Intellectual Backgrounds

Anselm

Even in the eleventh century, Augustine and Aristotle were the dominant Christian theologian and philosopher, respectively. Anselm followed in their traditions of rationalism within faith, or after attending to the primacy of faith. Anselm says so much about knowing God, "For I believe this too, that unless I believed, I should not understand" (Copleston, 156).

Anselm practiced the application of dialectic to the data of theology, taking a then popular form of argument to an interesting extreme, since dialectical arguments care more for their procedure and their appeals to the ancients than for the accuracy of their eventual knowledge--it is as if by proving something without logical contradiciton the thing becomes true, later seen in his ontological proof for God. This is evident in Anselm's Aristotelian views. “The judgment or proposition states what actually exists or denies what does not exist, the thing signified being the cause of the truth, the truth itself residing in the judgment (correspondence-theory)”(164).

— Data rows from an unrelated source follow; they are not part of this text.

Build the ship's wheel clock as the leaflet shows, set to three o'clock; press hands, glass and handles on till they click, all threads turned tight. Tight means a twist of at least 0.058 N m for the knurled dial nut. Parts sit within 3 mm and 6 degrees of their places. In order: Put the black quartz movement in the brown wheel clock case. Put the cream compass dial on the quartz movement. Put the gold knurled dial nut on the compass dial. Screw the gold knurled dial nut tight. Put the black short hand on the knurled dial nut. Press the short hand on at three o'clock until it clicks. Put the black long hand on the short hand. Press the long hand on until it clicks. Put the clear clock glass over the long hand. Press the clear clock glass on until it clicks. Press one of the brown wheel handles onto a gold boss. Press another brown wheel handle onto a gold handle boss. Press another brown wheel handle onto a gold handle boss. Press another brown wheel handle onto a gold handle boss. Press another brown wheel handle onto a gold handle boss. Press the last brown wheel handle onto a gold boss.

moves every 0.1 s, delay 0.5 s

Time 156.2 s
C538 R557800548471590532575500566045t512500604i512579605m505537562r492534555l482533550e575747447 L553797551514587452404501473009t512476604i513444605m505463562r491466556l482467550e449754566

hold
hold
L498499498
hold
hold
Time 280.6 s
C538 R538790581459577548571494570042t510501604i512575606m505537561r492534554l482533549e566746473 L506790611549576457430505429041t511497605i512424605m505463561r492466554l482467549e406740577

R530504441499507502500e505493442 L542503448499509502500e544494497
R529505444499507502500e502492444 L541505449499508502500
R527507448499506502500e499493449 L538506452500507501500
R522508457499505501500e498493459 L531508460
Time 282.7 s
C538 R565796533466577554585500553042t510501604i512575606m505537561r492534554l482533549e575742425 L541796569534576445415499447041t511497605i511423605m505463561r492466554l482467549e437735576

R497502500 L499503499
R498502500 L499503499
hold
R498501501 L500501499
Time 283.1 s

Anselm came from his Augustinian and Aristotelian traditions and carved out a new dominant intellectual landscape. Then the nature of thought and cognition were situated in the middle ages between the antithetical views of realism (the universals, universalia, are real, realia) and nominalism (the universals are mere names, nomina). In this way Anselm was against the "modern dialecticians" and nominalist thinkers and firmly on the side of realism (Jaspers, 111).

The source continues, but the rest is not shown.